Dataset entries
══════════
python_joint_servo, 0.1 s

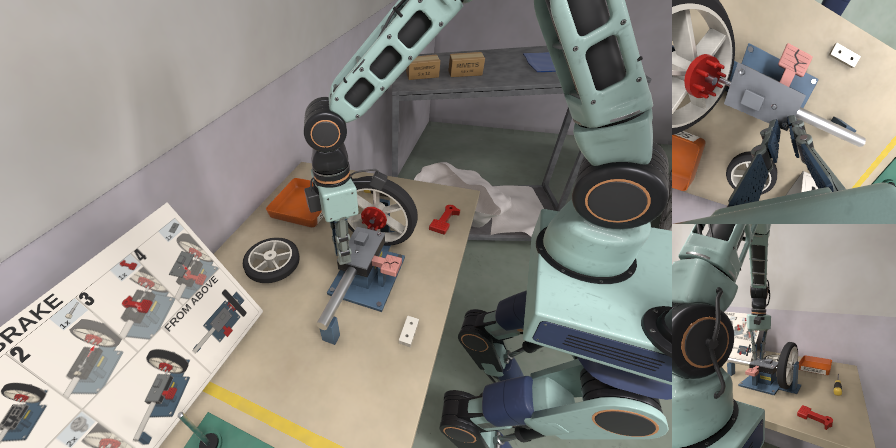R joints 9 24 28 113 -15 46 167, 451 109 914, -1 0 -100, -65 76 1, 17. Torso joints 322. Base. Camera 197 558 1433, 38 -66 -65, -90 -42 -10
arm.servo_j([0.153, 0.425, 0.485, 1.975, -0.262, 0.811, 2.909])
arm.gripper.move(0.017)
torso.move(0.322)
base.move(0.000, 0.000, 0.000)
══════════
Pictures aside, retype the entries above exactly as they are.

python_joint_servo, 0.1 s

R joints 9 24 28 113 -15 46 167, 451 109 914, -1 0 -100, -65 76 1, 17. Torso joints 322. Base. Camera 197 558 1433, 38 -66 -65, -90 -42 -10
arm.servo_j([0.153, 0.425, 0.485, 1.975, -0.262, 0.811, 2.909])
arm.gripper.move(0.017)
torso.move(0.322)
base.move(0.000, 0.000, 0.000)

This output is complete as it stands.